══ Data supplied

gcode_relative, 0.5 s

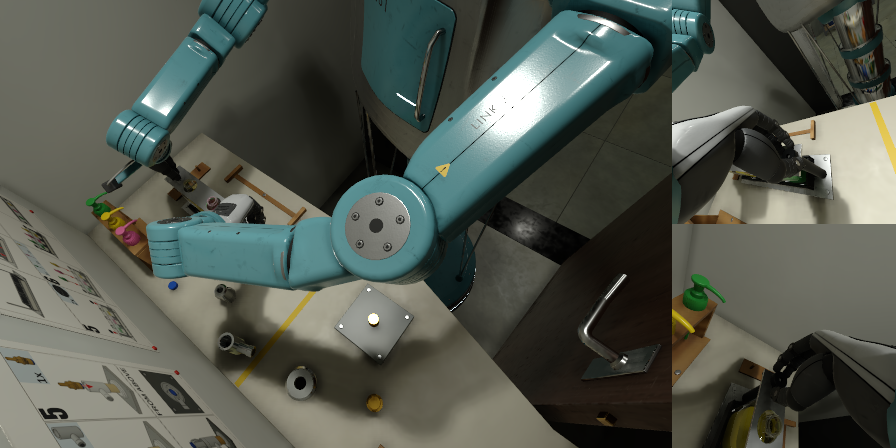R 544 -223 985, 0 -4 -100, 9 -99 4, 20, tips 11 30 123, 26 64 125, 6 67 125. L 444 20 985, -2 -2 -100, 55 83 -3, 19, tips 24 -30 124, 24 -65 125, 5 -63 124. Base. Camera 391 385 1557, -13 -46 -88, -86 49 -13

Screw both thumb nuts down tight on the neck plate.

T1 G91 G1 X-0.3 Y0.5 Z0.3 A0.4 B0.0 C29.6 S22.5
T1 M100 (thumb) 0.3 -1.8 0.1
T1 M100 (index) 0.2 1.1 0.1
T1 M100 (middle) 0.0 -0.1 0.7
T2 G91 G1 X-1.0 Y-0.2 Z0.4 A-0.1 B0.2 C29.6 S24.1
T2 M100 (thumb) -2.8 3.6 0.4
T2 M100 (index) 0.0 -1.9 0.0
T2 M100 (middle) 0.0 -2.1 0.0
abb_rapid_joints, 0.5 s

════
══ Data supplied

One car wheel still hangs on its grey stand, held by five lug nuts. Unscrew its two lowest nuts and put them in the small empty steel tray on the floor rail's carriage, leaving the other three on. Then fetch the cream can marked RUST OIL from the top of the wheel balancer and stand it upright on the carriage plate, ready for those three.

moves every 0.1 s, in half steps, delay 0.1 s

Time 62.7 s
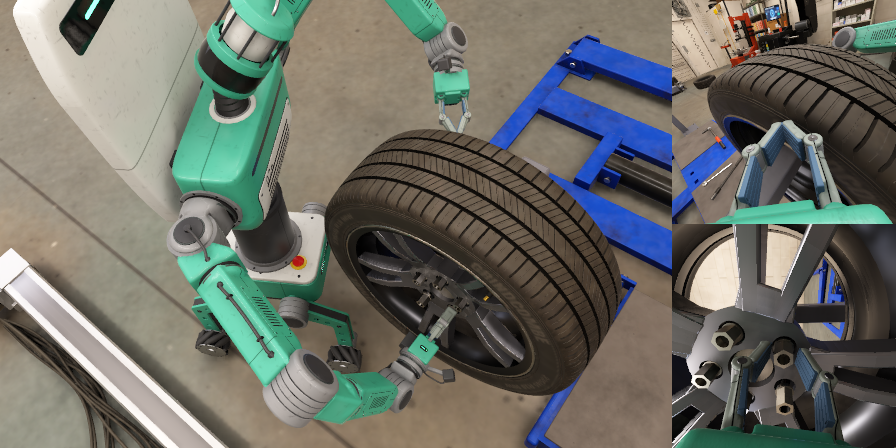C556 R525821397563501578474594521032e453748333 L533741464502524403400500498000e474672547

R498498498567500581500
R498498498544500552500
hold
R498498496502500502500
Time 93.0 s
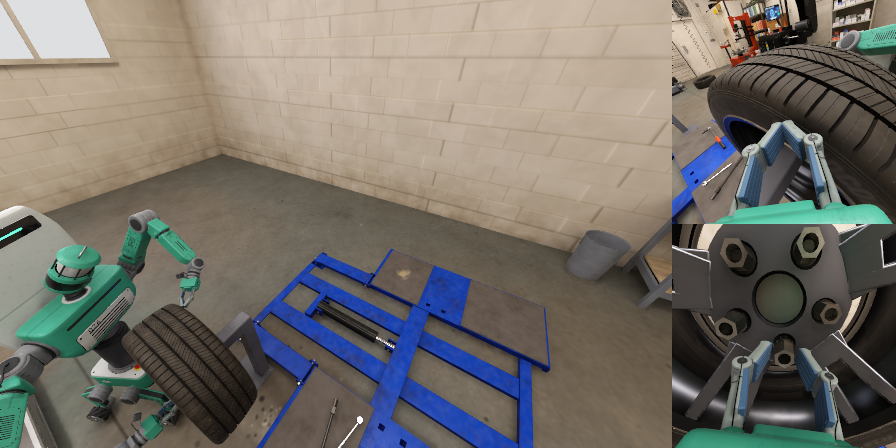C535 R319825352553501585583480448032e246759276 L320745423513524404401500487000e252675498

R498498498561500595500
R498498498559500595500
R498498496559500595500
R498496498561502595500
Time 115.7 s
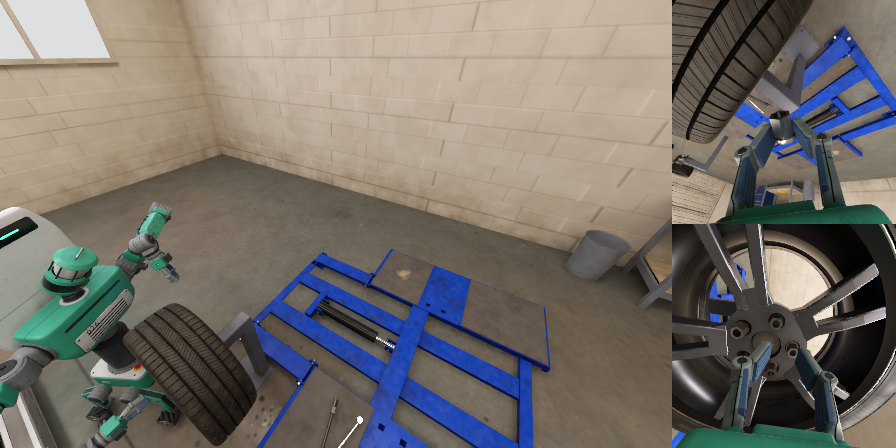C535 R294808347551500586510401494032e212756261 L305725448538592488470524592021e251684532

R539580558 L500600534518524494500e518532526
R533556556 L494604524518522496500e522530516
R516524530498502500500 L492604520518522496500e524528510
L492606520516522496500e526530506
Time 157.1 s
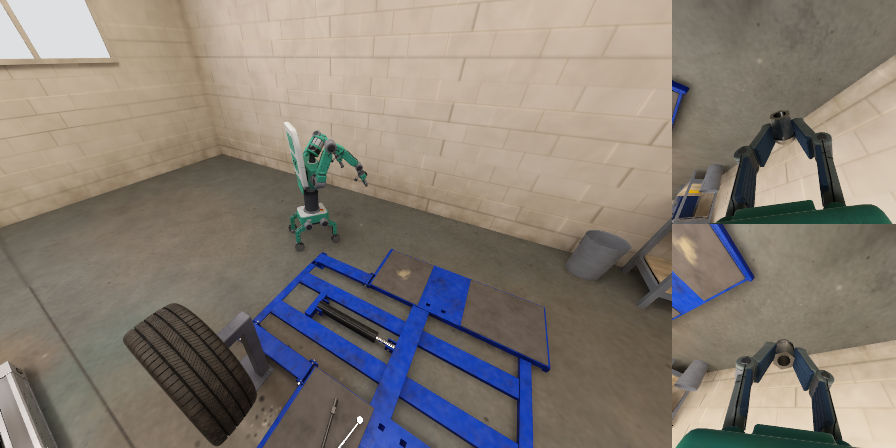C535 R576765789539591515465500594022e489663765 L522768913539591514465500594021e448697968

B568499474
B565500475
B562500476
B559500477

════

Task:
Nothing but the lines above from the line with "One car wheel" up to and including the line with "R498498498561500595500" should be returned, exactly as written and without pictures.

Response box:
One car wheel still hangs on its grey stand, held by five lug nuts. Unscrew its two lowest nuts and put them in the small empty steel tray on the floor rail's carriage, leaving the other three on. Then fetch the cream can marked RUST OIL from the top of the wheel balancer and stand it upright on the carriage plate, ready for those three.

moves every 0.1 s, in half steps, delay 0.1 s

Time 62.7 s
C556 R525821397563501578474594521032e453748333 L533741464502524403400500498000e474672547

R498498498567500581500
R498498498544500552500
hold
R498498496502500502500
Time 93.0 s
C535 R319825352553501585583480448032e246759276 L320745423513524404401500487000e252675498

R498498498561500595500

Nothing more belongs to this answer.